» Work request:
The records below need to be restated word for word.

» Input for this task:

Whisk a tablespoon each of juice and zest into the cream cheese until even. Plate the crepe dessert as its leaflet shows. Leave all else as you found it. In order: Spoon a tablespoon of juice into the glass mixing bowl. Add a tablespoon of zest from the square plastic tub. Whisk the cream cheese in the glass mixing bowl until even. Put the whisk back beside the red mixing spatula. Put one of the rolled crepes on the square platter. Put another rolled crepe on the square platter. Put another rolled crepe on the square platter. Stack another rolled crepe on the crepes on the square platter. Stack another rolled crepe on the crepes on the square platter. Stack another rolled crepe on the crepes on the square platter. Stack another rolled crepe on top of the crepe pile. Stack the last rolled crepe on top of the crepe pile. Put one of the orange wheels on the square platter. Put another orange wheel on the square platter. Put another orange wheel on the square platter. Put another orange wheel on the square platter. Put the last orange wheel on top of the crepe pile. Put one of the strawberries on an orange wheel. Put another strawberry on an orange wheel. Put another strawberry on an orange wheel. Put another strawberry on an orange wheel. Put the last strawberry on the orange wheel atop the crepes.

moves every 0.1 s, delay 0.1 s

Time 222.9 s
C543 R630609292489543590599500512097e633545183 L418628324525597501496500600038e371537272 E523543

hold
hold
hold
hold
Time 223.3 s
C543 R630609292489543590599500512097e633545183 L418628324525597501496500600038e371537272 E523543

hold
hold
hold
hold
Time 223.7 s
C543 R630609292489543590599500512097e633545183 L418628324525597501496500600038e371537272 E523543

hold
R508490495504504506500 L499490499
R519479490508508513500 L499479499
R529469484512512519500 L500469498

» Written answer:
Whisk a tablespoon each of juice and zest into the cream cheese until even. Plate the crepe dessert as its leaflet shows. Leave all else as you found it. In order: Spoon a tablespoon of juice into the glass mixing bowl. Add a tablespoon of zest from the square plastic tub. Whisk the cream cheese in the glass mixing bowl until even. Put the whisk back beside the red mixing spatula. Put one of the rolled crepes on the square platter. Put another rolled crepe on the square platter. Put another rolled crepe on the square platter. Stack another rolled crepe on the crepes on the square platter. Stack another rolled crepe on the crepes on the square platter. Stack another rolled crepe on the crepes on the square platter. Stack another rolled crepe on top of the crepe pile. Stack the last rolled crepe on top of the crepe pile. Put one of the orange wheels on the square platter. Put another orange wheel on the square platter. Put another orange wheel on the square platter. Put another orange wheel on the square platter. Put the last orange wheel on top of the crepe pile. Put one of the strawberries on an orange wheel. Put another strawberry on an orange wheel. Put another strawberry on an orange wheel. Put another strawberry on an orange wheel. Put the last strawberry on the orange wheel atop the crepes.

moves every 0.1 s, delay 0.1 s

Time 222.9 s
C543 R630609292489543590599500512097e633545183 L418628324525597501496500600038e371537272 E523543

hold
hold
hold
hold
Time 223.3 s
C543 R630609292489543590599500512097e633545183 L418628324525597501496500600038e371537272 E523543

hold
hold
hold
hold
Time 223.7 s
C543 R630609292489543590599500512097e633545183 L418628324525597501496500600038e371537272 E523543

hold
R508490495504504506500 L499490499
R519479490508508513500 L499479499
R529469484512512519500 L500469498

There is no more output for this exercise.